The Rule Details page opens. Parameters vary slightly based on the rule type.
Rule Details for Format Identification Correction
- Enter a name and description for the rule in the corresponding fields.
- Select an operator and one or more value(s) for the input parameters you want the rule to use. If, for example, you want to narrow the rule to apply only to work deposited on behalf of a particular Producer, then for the Producer parameter, select List Equals and the particular Producer(s) from the right-side list box.
- The format value list uses the format identifiers taken from the format library.
- For detailed information about operators and parameters, see Operators Used in Rule Parameters on.
- Click Save.
The Rosetta system saves the new validation stack rule and can use it to identify a specific action to be taken.
Updating a Rule
Technical Analysts can update a rule to modify its input or output parameters.
To update an auto-correction rule:
- On the List of Rules page, locate the auto-correction rule that you want to update and click Update. The Rule Details page opens.
- Modify the fields that you want to update, and then click Save.
The Rosetta system now uses the updated parameters.
Re-Ordering Rules
To determine the rule that must be used for a specific file, the Rosetta system compares the input parameters defined in a rule with the parameters of the file.

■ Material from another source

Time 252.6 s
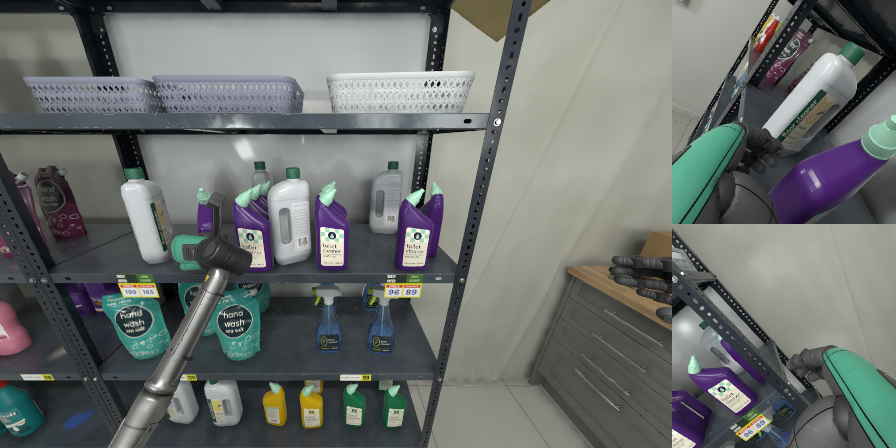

Rules are analyzed in the same order as they are displayed on the List of Rules page. The Rosetta system uses the first auto-correction rule found that match the parameters of the file.
Technical Analysts can change the order of rules.
To re-order auto-correction rules:
- On the List of Rules page, in the Set Order column, use the up and down arrows to change the order of the rules.
- Click Save.
The Rosetta system now processes the rules in the newly defined order.
Duplicating a Rule
Technical Analysts can duplicate an existing rule. This is especially helpful when creating a new auto-correction rule. It is often faster to duplicate an existing auto-correction rule and then modify it, than to create a new rule.
To duplicate a rule:
On the List of Rules page, locate the auto-correction rule that you want to duplicate, and click Duplicate in its row.
An exact copy of the rule is added to the List of Rules page. The Rosetta system automatically labels the new rule with the name Copy of followed by the name of the original rule.
Activating and Deactivating a Rule
Technical Analysts can activate or deactivate a rule. After an auto-correction rule is deactivated, it is no longer available to the Rosetta system for matching.
On the List of Rules page, the status of the rule is indicated by the check mark in the Active column:
- Yellow – The auto-correction rule is active.
- Grey – The auto-correction rule is inactive.
To activate or deactivate an auto-correction rule:
- On the List of Rules page, locate the auto-correction rule you want to activate or deactivate.
- In the Active column, click the check mark.
The page refreshes, and the check mark in the Active column indicates the new status. (The rule is changed from active to inactive, or from inactive to active.)
Exporting a Rule
Technical Analysts can export rules to share them with other institutions.
To export rules, on the List of Rules page, click Export Rules. Rosetta generates a CSV with all the rules' details.
Deleting a Rule
Technical Analysts can delete an existing rule. After a rule is deleted, it is no longer available to the Rosetta system for matching.
To delete a rule:
- On the List of Rules page, locate the rule you want to delete and click Delete. The confirmation page opens.
- Click OK.
The rule is deleted from the Rosetta system.